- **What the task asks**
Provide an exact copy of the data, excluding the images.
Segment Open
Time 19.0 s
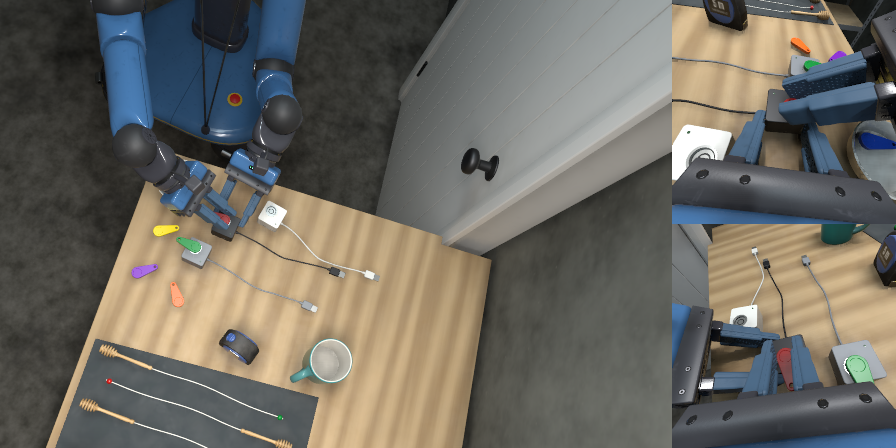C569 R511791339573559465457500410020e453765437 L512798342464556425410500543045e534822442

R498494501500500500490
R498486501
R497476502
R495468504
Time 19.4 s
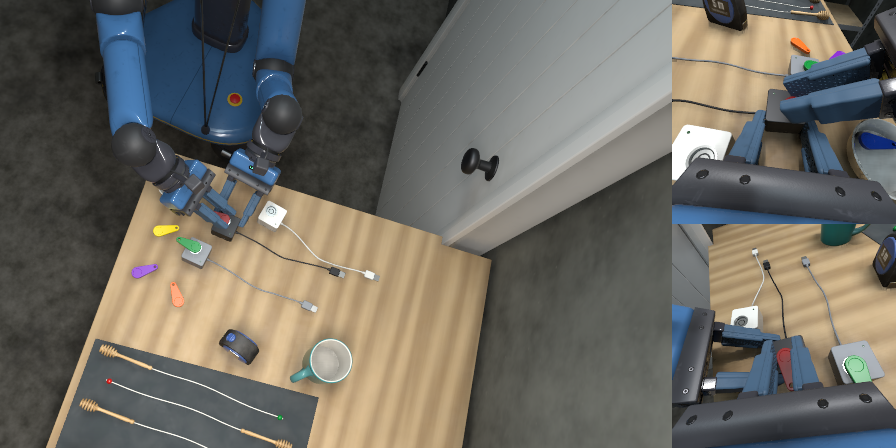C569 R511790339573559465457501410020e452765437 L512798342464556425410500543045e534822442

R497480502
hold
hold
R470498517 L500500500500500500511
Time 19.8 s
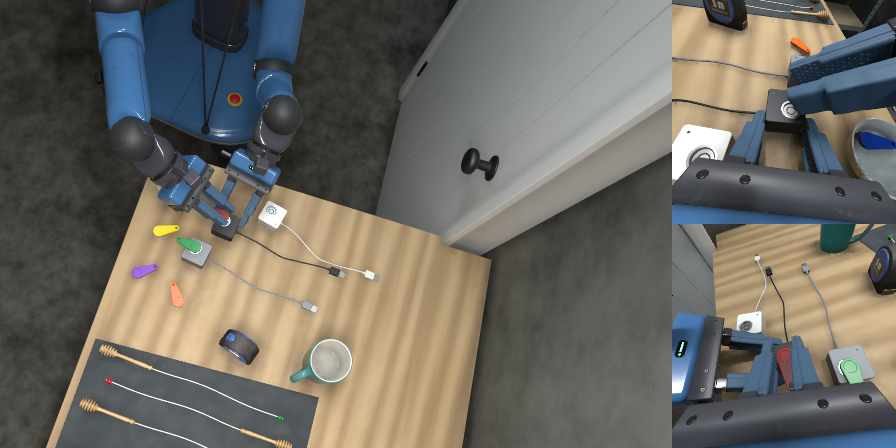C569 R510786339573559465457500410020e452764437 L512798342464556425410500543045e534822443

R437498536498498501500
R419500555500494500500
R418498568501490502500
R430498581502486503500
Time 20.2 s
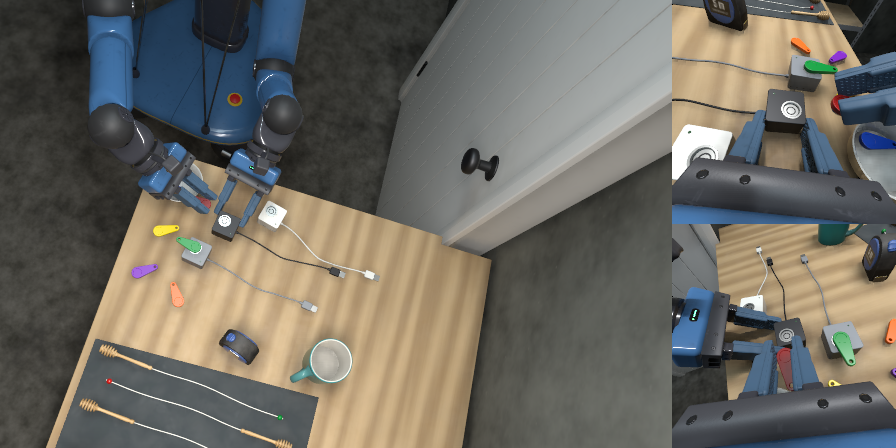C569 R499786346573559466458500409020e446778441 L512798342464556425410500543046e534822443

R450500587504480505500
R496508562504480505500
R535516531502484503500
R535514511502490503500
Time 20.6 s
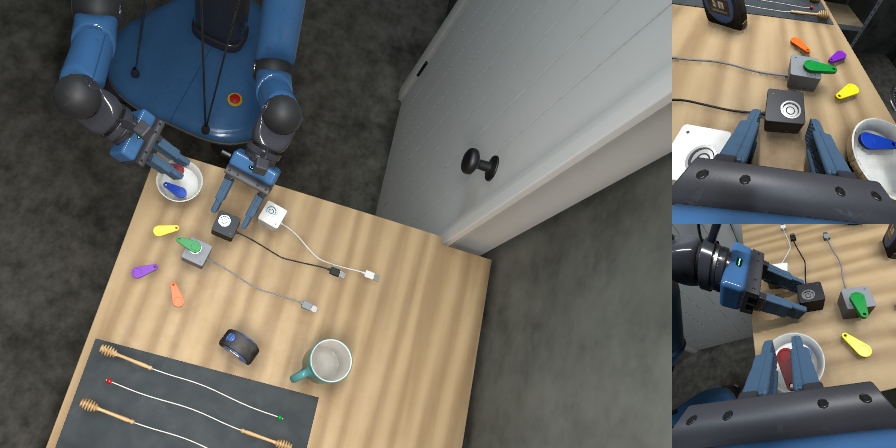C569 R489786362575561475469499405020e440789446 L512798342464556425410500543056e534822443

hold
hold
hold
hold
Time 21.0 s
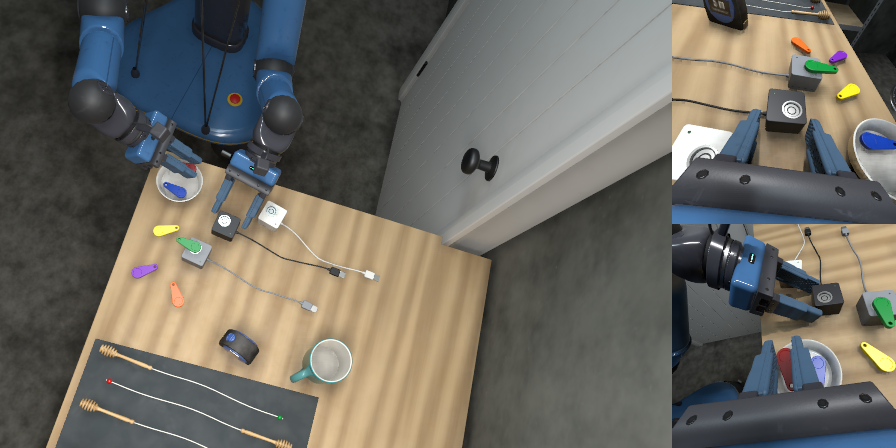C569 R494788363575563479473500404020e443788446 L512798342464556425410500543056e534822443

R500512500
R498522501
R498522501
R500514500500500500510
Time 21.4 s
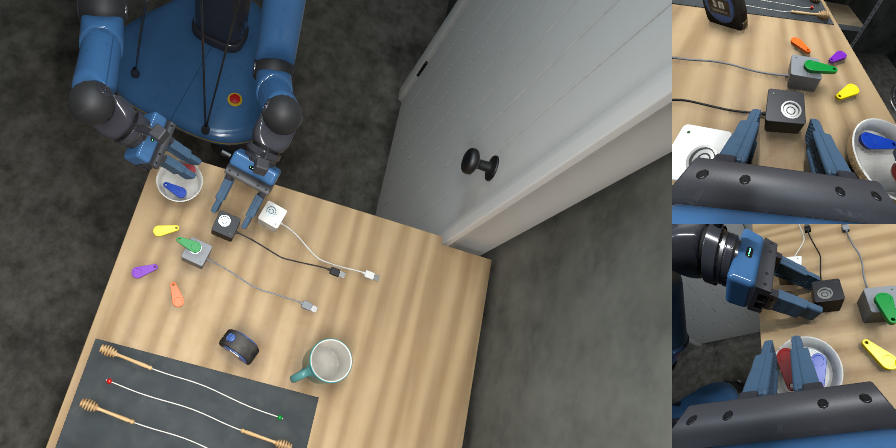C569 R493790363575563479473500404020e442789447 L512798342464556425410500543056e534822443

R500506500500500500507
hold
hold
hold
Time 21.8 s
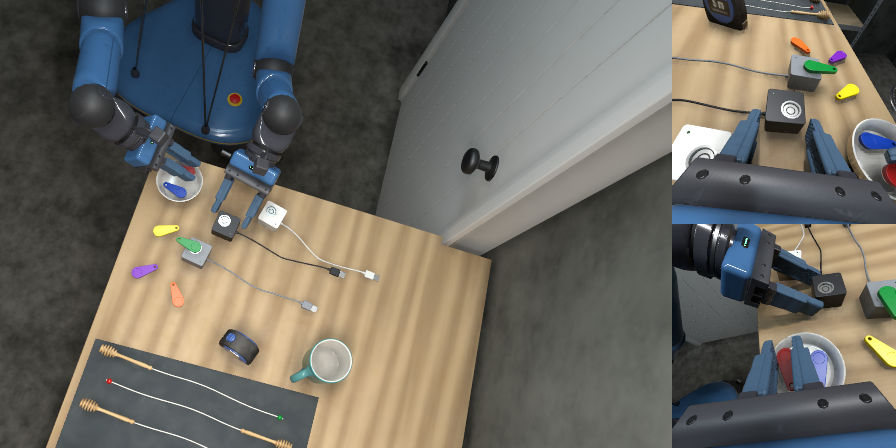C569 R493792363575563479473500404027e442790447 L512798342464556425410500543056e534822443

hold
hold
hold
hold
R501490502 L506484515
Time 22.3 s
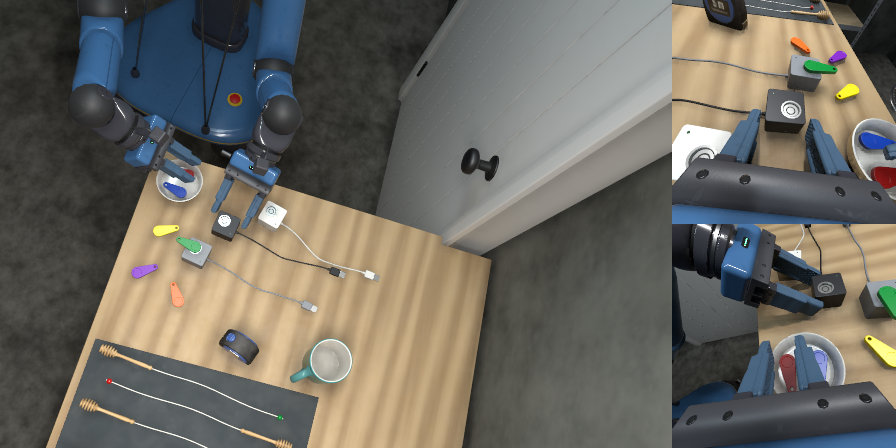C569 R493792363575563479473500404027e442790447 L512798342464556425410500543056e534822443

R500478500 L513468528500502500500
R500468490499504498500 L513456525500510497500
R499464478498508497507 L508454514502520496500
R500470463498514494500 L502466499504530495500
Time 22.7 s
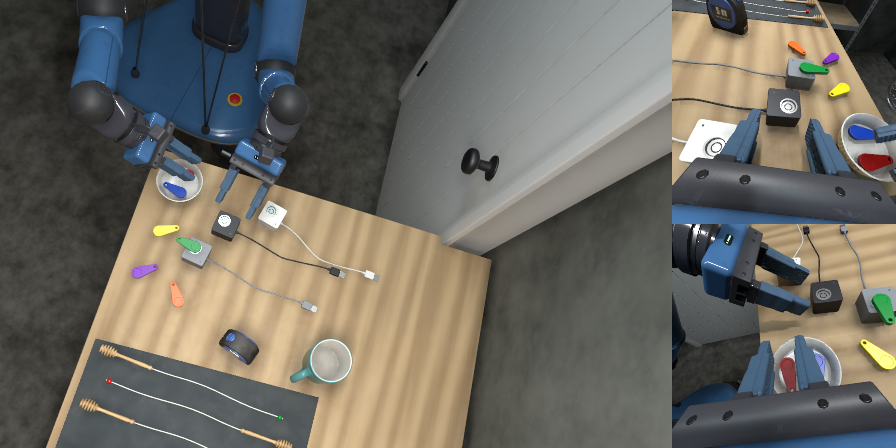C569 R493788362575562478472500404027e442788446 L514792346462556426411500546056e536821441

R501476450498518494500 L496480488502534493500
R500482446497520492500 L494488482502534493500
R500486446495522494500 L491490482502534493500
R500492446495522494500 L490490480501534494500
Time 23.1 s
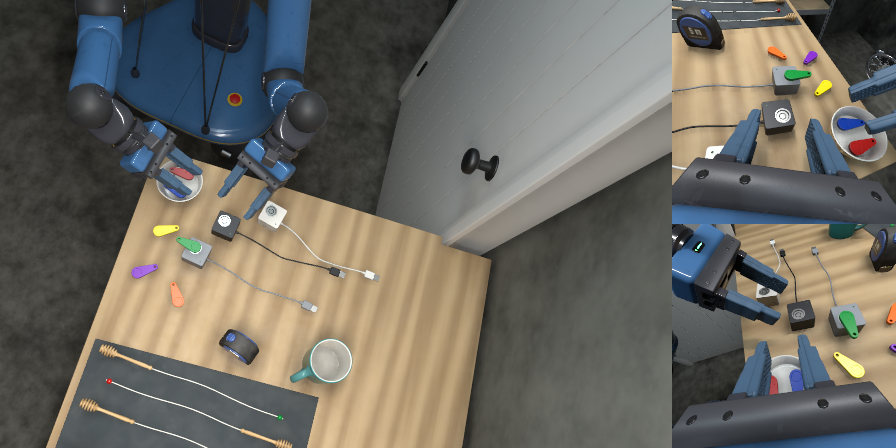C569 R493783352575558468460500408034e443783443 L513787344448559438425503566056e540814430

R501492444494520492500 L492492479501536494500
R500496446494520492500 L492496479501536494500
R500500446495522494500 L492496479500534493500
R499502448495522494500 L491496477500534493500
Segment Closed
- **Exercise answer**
Time 19.0 s
C569 R511791339573559465457500410020e453765437 L512798342464556425410500543045e534822442

R498494501500500500490
R498486501
R497476502
R495468504
Time 19.4 s
C569 R511790339573559465457501410020e452765437 L512798342464556425410500543045e534822442

R497480502
hold
hold
R470498517 L500500500500500500511
Time 19.8 s
C569 R510786339573559465457500410020e452764437 L512798342464556425410500543045e534822443

R437498536498498501500
R419500555500494500500
R418498568501490502500
R430498581502486503500
Time 20.2 s
C569 R499786346573559466458500409020e446778441 L512798342464556425410500543046e534822443

R450500587504480505500
R496508562504480505500
R535516531502484503500
R535514511502490503500
Time 20.6 s
C569 R489786362575561475469499405020e440789446 L512798342464556425410500543056e534822443

hold
hold
hold
hold
Time 21.0 s
C569 R494788363575563479473500404020e443788446 L512798342464556425410500543056e534822443

R500512500
R498522501
R498522501
R500514500500500500510
Time 21.4 s
C569 R493790363575563479473500404020e442789447 L512798342464556425410500543056e534822443

R500506500500500500507
hold
hold
hold
Time 21.8 s
C569 R493792363575563479473500404027e442790447 L512798342464556425410500543056e534822443

hold
hold
hold
hold
R501490502 L506484515
Time 22.3 s
C569 R493792363575563479473500404027e442790447 L512798342464556425410500543056e534822443

R500478500 L513468528500502500500
R500468490499504498500 L513456525500510497500
R499464478498508497507 L508454514502520496500
R500470463498514494500 L502466499504530495500
Time 22.7 s
C569 R493788362575562478472500404027e442788446 L514792346462556426411500546056e536821441

R501476450498518494500 L496480488502534493500
R500482446497520492500 L494488482502534493500
R500486446495522494500 L491490482502534493500
R500492446495522494500 L490490480501534494500
Time 23.1 s
C569 R493783352575558468460500408034e443783443 L513787344448559438425503566056e540814430

R501492444494520492500 L492492479501536494500
R500496446494520492500 L492496479501536494500
R500500446495522494500 L492496479500534493500
R499502448495522494500 L491496477500534493500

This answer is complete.